J'ai plus écrit depuis au moins 700 ans donc, malgré la rouille qui commence à me recouvrir, je reviens. Aujourd'hui, on va partir dans un thème de la joie suprême, le féminicide. Et le confinement. J'avais repris un pavé que je pensais ne pas avoir publié mais en fait si, donc cet article sera plus court qu'au départ, mais génial quand même (héhéhé). 


155 femmes en 2019. En entendant juste ce mot, un vieil abruti relèvera le nez de sa bouteille de bière pour se demander si c'est le nombre de femmes avec qui il aura une relation dans l'année. Pardon pour cette entrée en matière beaufisime. Je vais me contenter de définir le féminicide avant de démarrer, c'est plus prudent. C'est, comme vous le savez normalement, c'est le fait de tuer une femme parce qu'elle est femme. Si vous voulez apprendre quelque chose dans cet article, va falloir que je m'y mette moi. Go.

Je ne vous cache pas que la situation actuelle risque d'empirer les choses pour l'année 2020. En confinement, être obligée de rester chez soi avec un mari ou un compagnon violent, c'est la pire des choses. J'espère que toutes les personnes qui vivent en ville mettent des messages de soutien à leurs fenêtres, que ce soit les infos du numéro à appeler en cas de danger, le 3919, juste leur dire qu'elles ne sont pas seules et que s'enfuir n'est pas interdit. Apporter de l'aide, diffuser que le « masque 19 » peut être un mot de code pour signaler... Toutes ces choses là.

On est à 25 000 et quelques décès du corona en France, à ce jour. C'est, certes, bien plus que les féminicides, toujours en France. Par contre, on a pas attendu des années avant de voir qu'il y avait un problème et pour prendre des mesures drastiques de protection. Les féminicides, c'est une autre affaire. Mais là, qu'est-ce que c'est qui va pas ?

Ça touche que la moitié de la population, alors c'est moins importants ? Bien évidemment, ça touche la moitié qui réclame plus de sous et qui gère pas beaucoup d'entreprises, elles ont pas un gros poids dans l'économie, on s'en fiche alors. Et puis ça va, si elles sont mal, elles pouvaient s'enfuir aussi. Forcément, une victime l'avait cherché ou alors son assassin est acquitté d'une douce mise en garde, pour lui spécifier que c'était un « crime passionnel pas bien du tout, on ne recommence plus, d'accord ? ».

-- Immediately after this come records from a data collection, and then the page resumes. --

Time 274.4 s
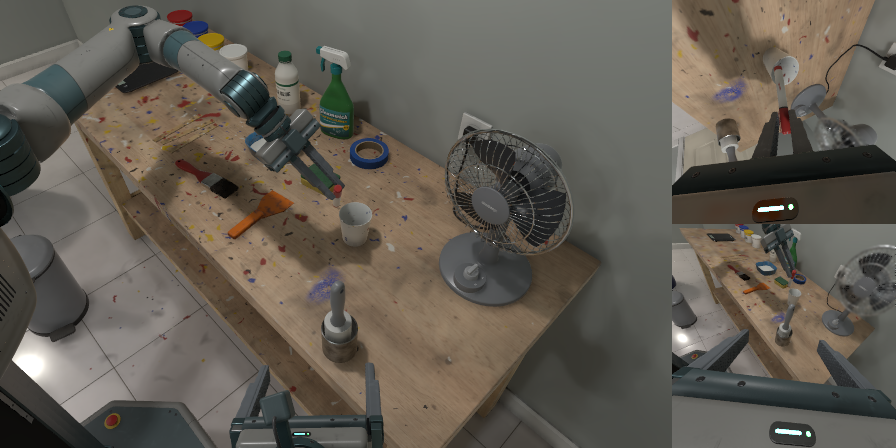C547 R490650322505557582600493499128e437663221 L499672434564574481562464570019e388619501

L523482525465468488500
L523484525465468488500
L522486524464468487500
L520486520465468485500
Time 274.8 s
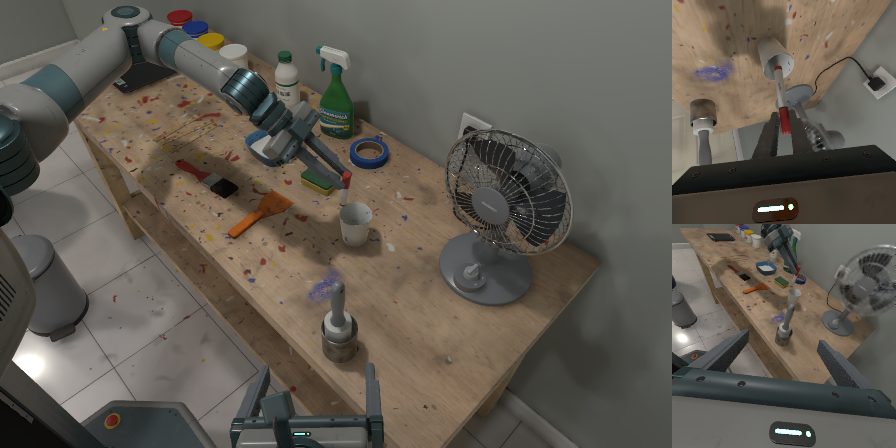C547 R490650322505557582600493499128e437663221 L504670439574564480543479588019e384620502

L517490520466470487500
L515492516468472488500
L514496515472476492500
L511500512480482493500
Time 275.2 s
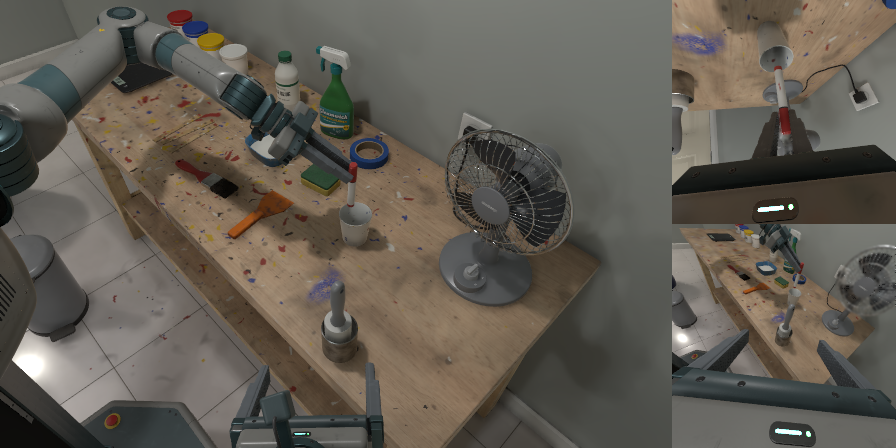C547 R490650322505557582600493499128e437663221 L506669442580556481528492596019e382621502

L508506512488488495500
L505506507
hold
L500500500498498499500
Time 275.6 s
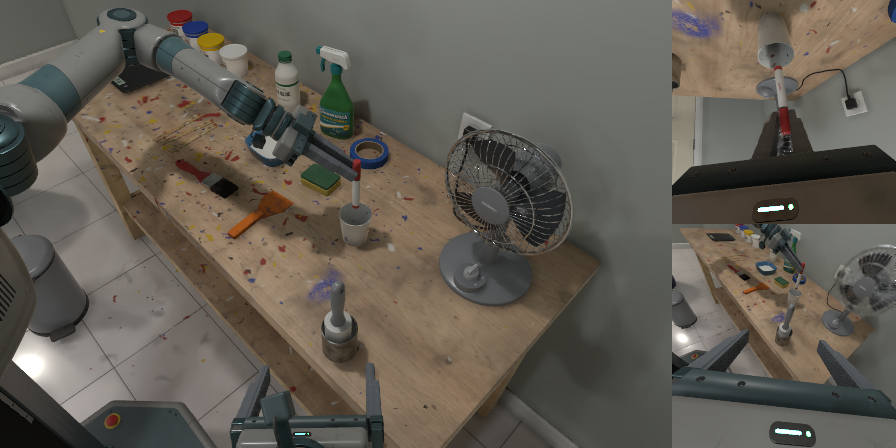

D'ailleurs, on est pas si loin de la situation d'il y a plus d'un siècle. Pendant la Première Guerre mondiale, il y a eu un nombre record de féminicides. La cause ? L'homme allant combattre au front, la femme était seule à la maison et devait des fois loger des soldats allemands. Dans ces cas, il y avait souvent des viols, bien que cette relation ait pu aussi être consentie pour une minorité. Les femmes soupçonnées d'avoir eu une relation avec un ennemi (vous remarquerez qu'on se fiche de savoir si c'était voulu ou forcé), étaient la plupart du temps tuées par leurs maris dès le retour du front, parce qu'elle apportait de déshonneur. Encore pire : ces unions apportaient souvent des grossesses, et porter l'enfant d'un ennemi était un risque. Si au début, la mère qui tuait son enfant, donc le fils ou la fille d'un allemand était considérée comme une battante, on a rapidement décrété que c'était un homicide puni. Ces mères étaient envoyées dans des camps de redressement où les conditions étaient atroces. Bien évidemment que tuer un enfant est un geste horrible, mais le gouvernement n'a pas réussi à établir le lien entre pas d'accès à l'avortement, le viol et la mort. Attention, je n'encourage pas à la mort de bébés, je dis seulement que ces femmes n'avaient pas beaucoup d'autres choix que de les tuer ou de les abandonner pour tenter de sauver leurs peaux.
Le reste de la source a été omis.